弥富又八です。
「明日死ぬなら」か・・・
演劇やバンドの本番を20年以上繰り返した来た僕は「今なら死んでもいい!」なんて特殊な感覚を幾度も味わってきましたが・・・
たぶん最期を迎える時には自分が作った演劇やライブの映像を見ると思います。終わった作品の記録はその時のためにとってあるのでね。
次に行かなきゃって常に思っている今は過去をうまく振り返ることができないのです(^^)。
というわけで、ヨボヨボしながら自分のヤツを全部見終わってしまい、
「あれ?まだ命が残ってるの?・・じゃあ・・・」ってときにもう一度見ておきたい映画ベスト3を紹介します。
その1) 『不思議惑星キンザザ』
古い映画です。それも旧ソ連で作られた映画。これをはじめて見たときは「ブレードランナー」「未来世紀ブラジル」なんて作品と並べられて
カルト映画とジャンルづけされていました。
藤子F不二雄で育った僕にとってSF映画は既知のマンガが実写になったって感じで「バックトゥザフューチャー」にしろ「ET」にしろ大きな驚きはなかったんですが・・
さて、キンザザ。
よくあるタイムスリップの大げさな演出の代わりに「プン!」と世界が変わります。流線型のマシンなどは現れずゴロゴロと音を立てる釣鐘のような乗り物。
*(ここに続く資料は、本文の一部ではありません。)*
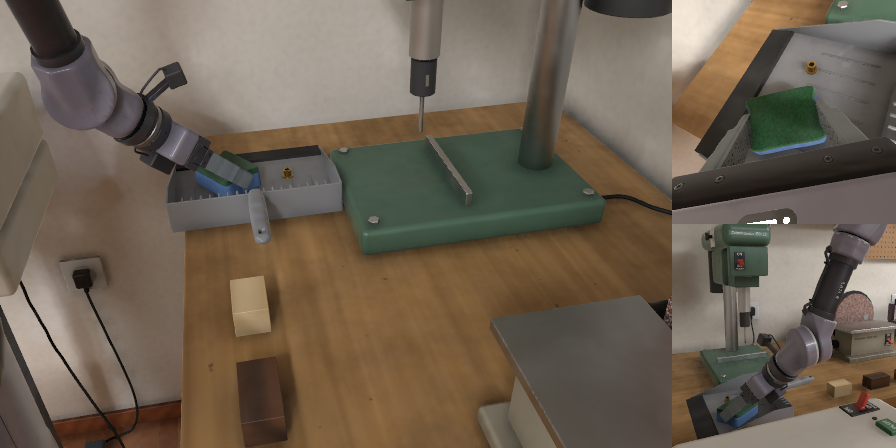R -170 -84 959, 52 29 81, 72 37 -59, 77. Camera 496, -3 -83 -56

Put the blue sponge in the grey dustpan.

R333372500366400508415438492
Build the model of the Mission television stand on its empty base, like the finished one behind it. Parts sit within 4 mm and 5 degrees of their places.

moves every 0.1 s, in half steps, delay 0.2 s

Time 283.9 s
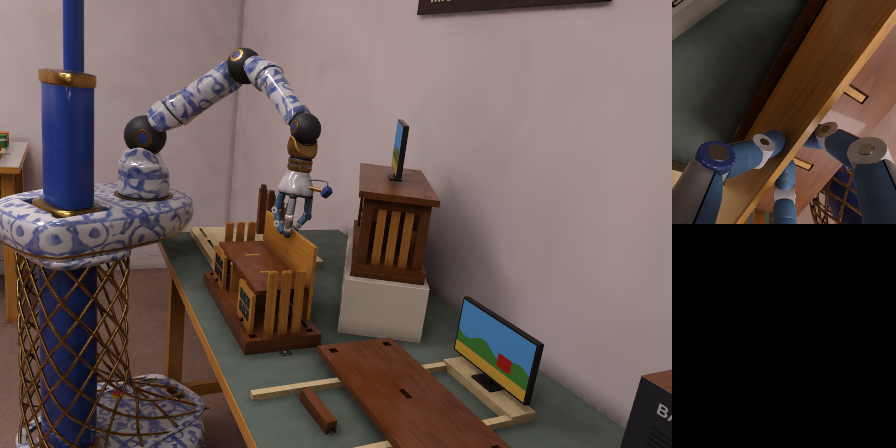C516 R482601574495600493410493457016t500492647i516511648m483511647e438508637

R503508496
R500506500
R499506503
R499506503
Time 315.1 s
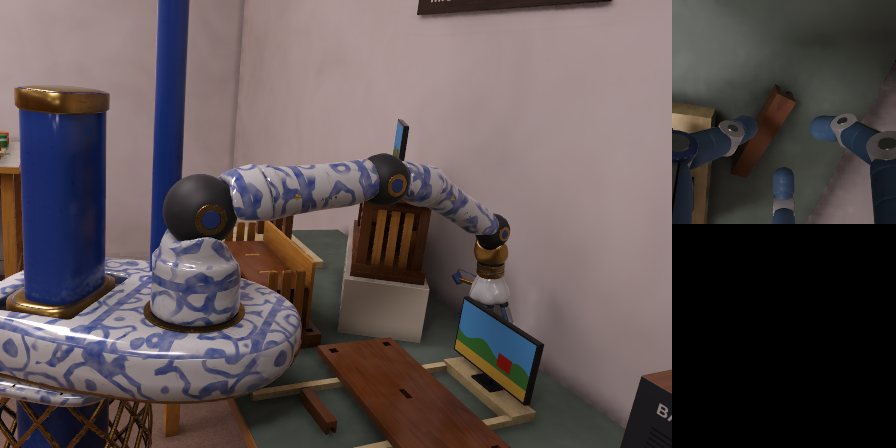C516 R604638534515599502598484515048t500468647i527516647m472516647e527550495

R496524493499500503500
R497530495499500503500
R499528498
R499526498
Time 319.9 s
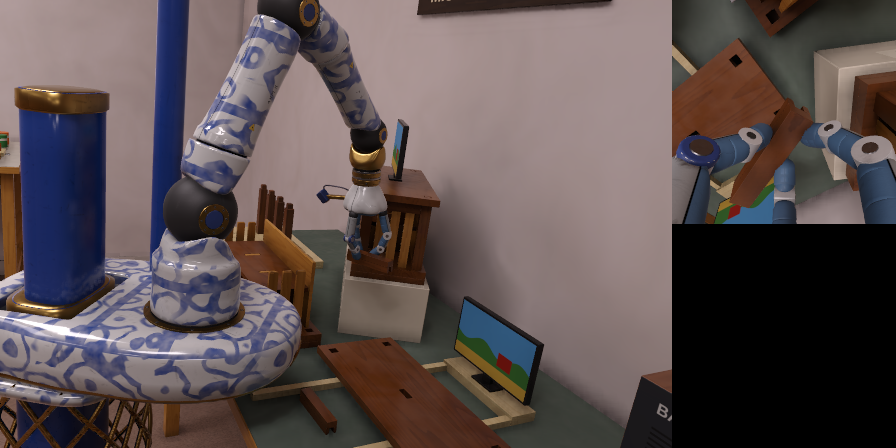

中から出てきた異星人は汚れたおっさん。マッチ一本が超高価なワープマシンと同じ価値があり、ド下手な歌が「素敵!」と、
その 世界の王に会える切符になる・・・なんとも地球人と異星人のファーストコンタクトは「ガッカリ」な価値観に満ちています。
藤子Fの方式ではダメな存在が異世界では大活躍!となるんですがここではそうでもない。
主人公はガッカリ世界でため息を吐きながらガッカリし続けるのです。
子どもの頃によく見た夢に似ているかも。
小学校の教室で夕方、突然覚醒する。薄暗い室内に焦って早く家に帰らなきゃと教室の扉を開けると、
大量の一円玉が教室いっぱいにザー!っと流れ込んでくる。 山盛りの一円玉から泳ぎ這い出るように顔を出した時、
何者かの低い声が聞こえます
「一円玉すべてを数えなさい。金額に間違えがなければ教室から出してやろう」
・・・もう、うんざり途方に暮れてウントホホです。
砂漠の世界で語られる不思議惑星キンザザにはそんな不安を映像化した作品です。
しかし大好きな作品。
なんといっても音楽がいい!欝に開き直ったようなメロディーに「クー」とか「キュー」と間抜けなため息が挟まれる。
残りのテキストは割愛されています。